There are previous reports describing the impact of iridoids and anthocyanins on the expression of transcription factors crucial for cholesterol and lipid homeostasis [48,64]. However, none of these studies concerned the Cornus mas L. extract. Moreover, none of the iridoid or anthocyanin surveys have evaluated the changes of PPARs expression in the aorta and their consequences. Considering the results we have obtained, it seems that potentially greater efficacy of the lower dose is a positive result, as it would be more practical for technological development in the form of a drug, e.g., a tablet, which, due to a lesser dose of the active substance, could be smaller and easier for administering. For example: using the formula for dose translation based on BSA [65], calculated dose for adult humans weighing 70 kgs would amount to 227 mg (3.24 mg/kg b.w.), which could be easily compressed in the form of one tablet. As the results of our research are promising, further studies, both determining the dose-effect dependency and conducted in the human model, are necessary.

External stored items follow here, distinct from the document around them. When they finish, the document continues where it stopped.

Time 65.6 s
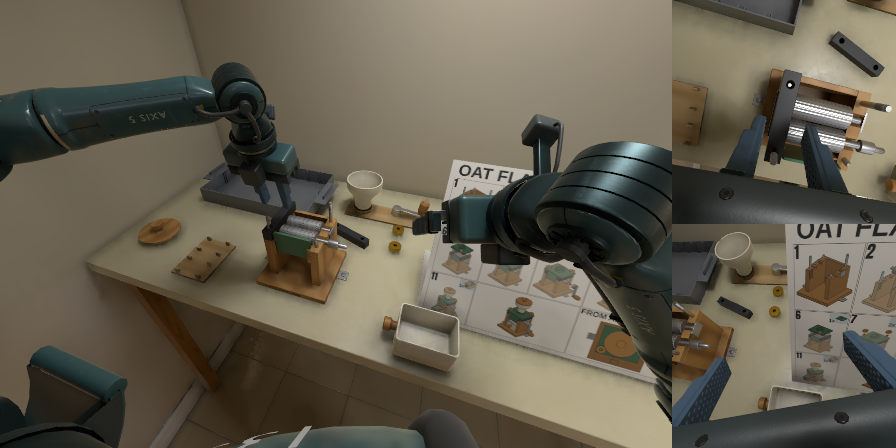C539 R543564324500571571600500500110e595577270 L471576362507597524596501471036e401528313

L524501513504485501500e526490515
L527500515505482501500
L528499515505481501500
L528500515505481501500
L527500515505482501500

The adipose tissue secretes several mediators, called adipokines (e.g., adiponectin, leptin, and resistin). Adipokines play an important regulatory function in various metabolic processes and are involved in the development of metabolic diseases, such as type 2 diabetes and cardiovascular diseases. High levels of leptin and resistin occurring in obese individuals, lead to the emergence of insulin resistance, whereas adiponectin may prevent it [66,67]. Leptin is produced and secreted by the adipose tissue in direct relation to the amount of body fat [68]. Circulating leptin positively reflects adipose tissue size, and communicates energy storage status to the brain [69]. We observed a significant reduction of leptin levels in all research groups. The lowering effect of anthocyanins on leptin concentrations was confirmed in many studies [70,71,72,73,74]. Fewer data are available on iridoids. Ishaq et al. hypothesize that asperuloside–iridoid glycoside found in many traditional Chinese medicinal plants–downregulates the gene expression of appetite regulators, i.a. leptin, in the hypothalamus. It overstimulates taste buds signaling in response to high-fat diet consumption leading to suppression of orexigenic signaling [32]. Contrarily, in the case of loganin, an iridoid glycoside isolated from Cornus officinalis, an elevation of leptin serum level in type 2 diabetic db/db mice was observed [75].

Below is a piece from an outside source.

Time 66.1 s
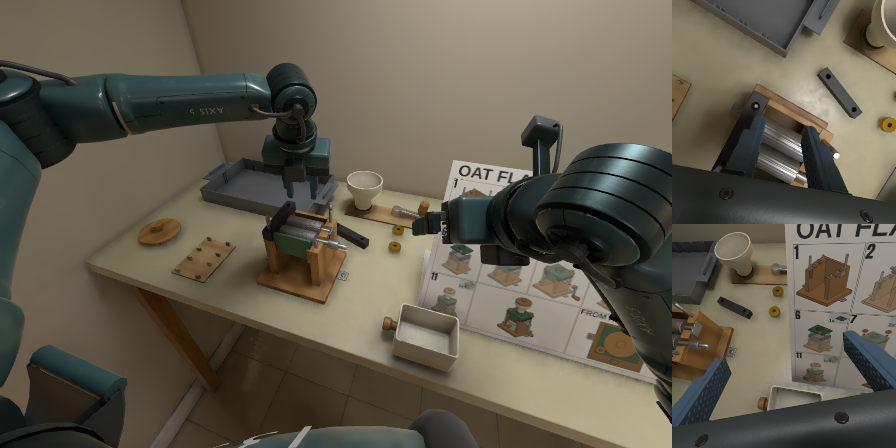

We noted a significant diminution in resistin level in EXT 10 group, in EXT 50 group the effect was lesser. This is in line with our previous findings that a lower dose of the extract could potentially prove to be more effective. There are not many sources describing the effect of the tested compounds on the level of resistin. The reduction of its level in the case of an anthocyanin-rich diet was observed in the rat [67] and mouse model [72]. However, we have not found a study evaluating this effect for iridoids. Resistin was shown to play a pivotal role in various metabolic, inflammatory, and autoimmune diseases [76]. Increased resistin levels are associated with the pathogenesis of obesity-associated insulin resistance and exert pro-inflammatory effects [77,78]. Resistin also appears to mediate the pathogenesis of atherosclerosis by promoting endothelial dysfunction, vascular smooth muscle cell proliferation, arterial inflammation, and the formation of foam cells [79]. Therefore, we can hypothesize that a decrease in the level of resistin together with an increase in PPAR-α and -γ expression translates into the positive effects we observed, limiting adverse changes in the aorta.

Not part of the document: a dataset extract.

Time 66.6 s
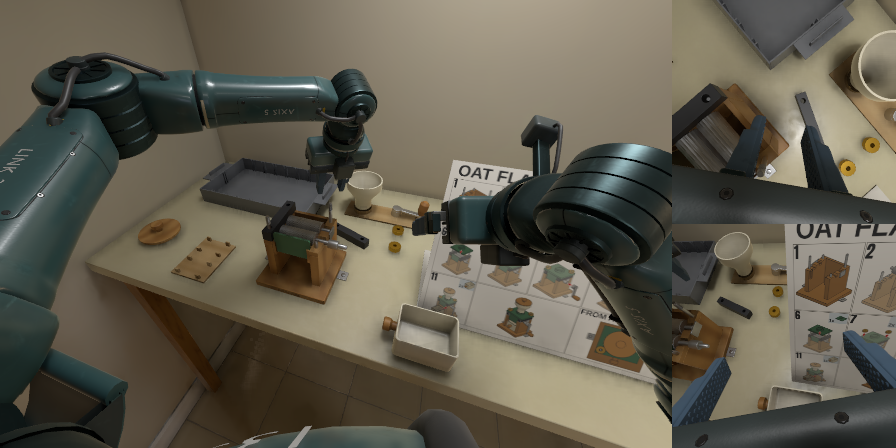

Measurement of adiponectin concentration showed the opposite dose–response result. Although the smaller dose augmented the adiponectin level compared to the CHOL group, a significantly beneficial effect of the 50 mg/kg b.w. dose was observed. An enhancement in adiponectin levels was also noted in other studies, evaluating among others asperuloside [80], cyanidin-3-O-β-glucoside [81], an anthocyanin-rich tart cherry extract comprised mainly of cyanidin glycosides [72] and cornelian cherry extract administered to humans, but only with total anthocyanin-base standardization [82]. An increase in adiponectin quantity is a desirable outcome since adiponectin is important homeostatic factor regulating glucose levels, lipid metabolism, and insulin sensitivity through its anti-inflammatory, anti-fibrotic, and antioxidant effects via two adiponectin receptors, AdipoR1 and AdipoR2 [83]. Circulating adiponectin levels are reduced in obese individuals, and it was proposed to have a crucial role in the pathogenesis of atherosclerosis and cardiovascular diseases associated with obesity and metabolic syndrome. Moreover, adiponectin concentration was found to be correlated with lipoprotein metabolism, especially the high-density lipoproteins and triglycerides. Adiponectin appears to increase HDL-C and decrease TGs levels, among others through activating ATP-binding cassette transporter A1 and lipoprotein lipase and decreasing hepatic lipase [84].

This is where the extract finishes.